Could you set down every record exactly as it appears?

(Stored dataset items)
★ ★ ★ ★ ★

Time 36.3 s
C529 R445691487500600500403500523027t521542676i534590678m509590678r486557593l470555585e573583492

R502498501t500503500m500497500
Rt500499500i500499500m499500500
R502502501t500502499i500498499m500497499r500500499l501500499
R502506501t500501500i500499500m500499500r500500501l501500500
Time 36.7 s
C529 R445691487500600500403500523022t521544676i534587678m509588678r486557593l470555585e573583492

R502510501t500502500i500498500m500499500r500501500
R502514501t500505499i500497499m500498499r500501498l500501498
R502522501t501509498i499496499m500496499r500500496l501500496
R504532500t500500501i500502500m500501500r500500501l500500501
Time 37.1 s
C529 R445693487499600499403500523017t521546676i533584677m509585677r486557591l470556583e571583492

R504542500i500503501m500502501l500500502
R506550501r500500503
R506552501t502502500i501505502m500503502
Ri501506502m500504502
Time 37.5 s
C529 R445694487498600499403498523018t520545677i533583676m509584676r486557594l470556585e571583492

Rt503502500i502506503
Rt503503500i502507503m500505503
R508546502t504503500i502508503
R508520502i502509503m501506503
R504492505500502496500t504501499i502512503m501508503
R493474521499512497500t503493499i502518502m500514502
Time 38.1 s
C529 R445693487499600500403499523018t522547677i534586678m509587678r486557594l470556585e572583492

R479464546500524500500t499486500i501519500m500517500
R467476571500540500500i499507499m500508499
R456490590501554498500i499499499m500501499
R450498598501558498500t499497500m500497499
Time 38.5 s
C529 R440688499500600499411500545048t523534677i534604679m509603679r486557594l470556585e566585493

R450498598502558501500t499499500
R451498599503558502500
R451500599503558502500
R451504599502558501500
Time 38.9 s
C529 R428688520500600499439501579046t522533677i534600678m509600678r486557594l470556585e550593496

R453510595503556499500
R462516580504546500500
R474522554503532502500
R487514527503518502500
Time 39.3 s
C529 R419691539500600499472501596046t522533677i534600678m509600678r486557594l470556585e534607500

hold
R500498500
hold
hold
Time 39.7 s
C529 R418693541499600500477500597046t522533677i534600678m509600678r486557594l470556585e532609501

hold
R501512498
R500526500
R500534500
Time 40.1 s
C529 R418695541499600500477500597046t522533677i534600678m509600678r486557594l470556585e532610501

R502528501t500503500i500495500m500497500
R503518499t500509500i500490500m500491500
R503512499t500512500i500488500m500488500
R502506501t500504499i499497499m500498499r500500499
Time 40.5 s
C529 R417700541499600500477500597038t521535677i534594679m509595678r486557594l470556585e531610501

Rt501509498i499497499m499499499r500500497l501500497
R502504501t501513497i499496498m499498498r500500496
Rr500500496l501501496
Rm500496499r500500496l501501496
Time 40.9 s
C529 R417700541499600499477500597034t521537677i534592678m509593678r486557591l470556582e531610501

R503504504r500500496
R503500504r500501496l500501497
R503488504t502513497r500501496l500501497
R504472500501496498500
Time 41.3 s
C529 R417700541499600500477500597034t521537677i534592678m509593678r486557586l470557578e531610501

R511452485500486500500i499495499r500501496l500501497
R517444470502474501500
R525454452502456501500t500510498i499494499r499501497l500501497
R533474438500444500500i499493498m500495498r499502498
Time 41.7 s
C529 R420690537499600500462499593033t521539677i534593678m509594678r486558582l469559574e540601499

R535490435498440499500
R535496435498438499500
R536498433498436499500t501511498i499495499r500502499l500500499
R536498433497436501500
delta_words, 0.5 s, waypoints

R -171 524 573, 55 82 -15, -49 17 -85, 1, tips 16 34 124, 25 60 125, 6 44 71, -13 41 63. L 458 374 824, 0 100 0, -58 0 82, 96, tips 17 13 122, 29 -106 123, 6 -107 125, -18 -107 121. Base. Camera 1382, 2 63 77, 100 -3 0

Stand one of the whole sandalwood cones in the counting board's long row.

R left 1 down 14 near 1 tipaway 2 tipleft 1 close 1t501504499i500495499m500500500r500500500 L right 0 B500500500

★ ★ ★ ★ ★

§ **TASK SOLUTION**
Time 36.3 s
C529 R445691487500600500403500523027t521542676i534590678m509590678r486557593l470555585e573583492

R502498501t500503500m500497500
Rt500499500i500499500m499500500
R502502501t500502499i500498499m500497499r500500499l501500499
R502506501t500501500i500499500m500499500r500500501l501500500
Time 36.7 s
C529 R445691487500600500403500523022t521544676i534587678m509588678r486557593l470555585e573583492

R502510501t500502500i500498500m500499500r500501500
R502514501t500505499i500497499m500498499r500501498l500501498
R502522501t501509498i499496499m500496499r500500496l501500496
R504532500t500500501i500502500m500501500r500500501l500500501
Time 37.1 s
C529 R445693487499600499403500523017t521546676i533584677m509585677r486557591l470556583e571583492

R504542500i500503501m500502501l500500502
R506550501r500500503
R506552501t502502500i501505502m500503502
Ri501506502m500504502
Time 37.5 s
C529 R445694487498600499403498523018t520545677i533583676m509584676r486557594l470556585e571583492

Rt503502500i502506503
Rt503503500i502507503m500505503
R508546502t504503500i502508503
R508520502i502509503m501506503
R504492505500502496500t504501499i502512503m501508503
R493474521499512497500t503493499i502518502m500514502
Time 38.1 s
C529 R445693487499600500403499523018t522547677i534586678m509587678r486557594l470556585e572583492

R479464546500524500500t499486500i501519500m500517500
R467476571500540500500i499507499m500508499
R456490590501554498500i499499499m500501499
R450498598501558498500t499497500m500497499
Time 38.5 s
C529 R440688499500600499411500545048t523534677i534604679m509603679r486557594l470556585e566585493

R450498598502558501500t499499500
R451498599503558502500
R451500599503558502500
R451504599502558501500
Time 38.9 s
C529 R428688520500600499439501579046t522533677i534600678m509600678r486557594l470556585e550593496

R453510595503556499500
R462516580504546500500
R474522554503532502500
R487514527503518502500
Time 39.3 s
C529 R419691539500600499472501596046t522533677i534600678m509600678r486557594l470556585e534607500

hold
R500498500
hold
hold
Time 39.7 s
C529 R418693541499600500477500597046t522533677i534600678m509600678r486557594l470556585e532609501

hold
R501512498
R500526500
R500534500
Time 40.1 s
C529 R418695541499600500477500597046t522533677i534600678m509600678r486557594l470556585e532610501

R502528501t500503500i500495500m500497500
R503518499t500509500i500490500m500491500
R503512499t500512500i500488500m500488500
R502506501t500504499i499497499m500498499r500500499
Time 40.5 s
C529 R417700541499600500477500597038t521535677i534594679m509595678r486557594l470556585e531610501

Rt501509498i499497499m499499499r500500497l501500497
R502504501t501513497i499496498m499498498r500500496
Rr500500496l501501496
Rm500496499r500500496l501501496
Time 40.9 s
C529 R417700541499600499477500597034t521537677i534592678m509593678r486557591l470556582e531610501

R503504504r500500496
R503500504r500501496l500501497
R503488504t502513497r500501496l500501497
R504472500501496498500
Time 41.3 s
C529 R417700541499600500477500597034t521537677i534592678m509593678r486557586l470557578e531610501

R511452485500486500500i499495499r500501496l500501497
R517444470502474501500
R525454452502456501500t500510498i499494499r499501497l500501497
R533474438500444500500i499493498m500495498r499502498
Time 41.7 s
C529 R420690537499600500462499593033t521539677i534593678m509594678r486558582l469559574e540601499

R535490435498440499500
R535496435498438499500
R536498433498436499500t501511498i499495499r500502499l500500499
R536498433497436501500
delta_words, 0.5 s, waypoints

R -171 524 573, 55 82 -15, -49 17 -85, 1, tips 16 34 124, 25 60 125, 6 44 71, -13 41 63. L 458 374 824, 0 100 0, -58 0 82, 96, tips 17 13 122, 29 -106 123, 6 -107 125, -18 -107 121. Base. Camera 1382, 2 63 77, 100 -3 0

Stand one of the whole sandalwood cones in the counting board's long row.

R left 1 down 14 near 1 tipaway 2 tipleft 1 close 1t501504499i500495499m500500500r500500500 L right 0 B500500500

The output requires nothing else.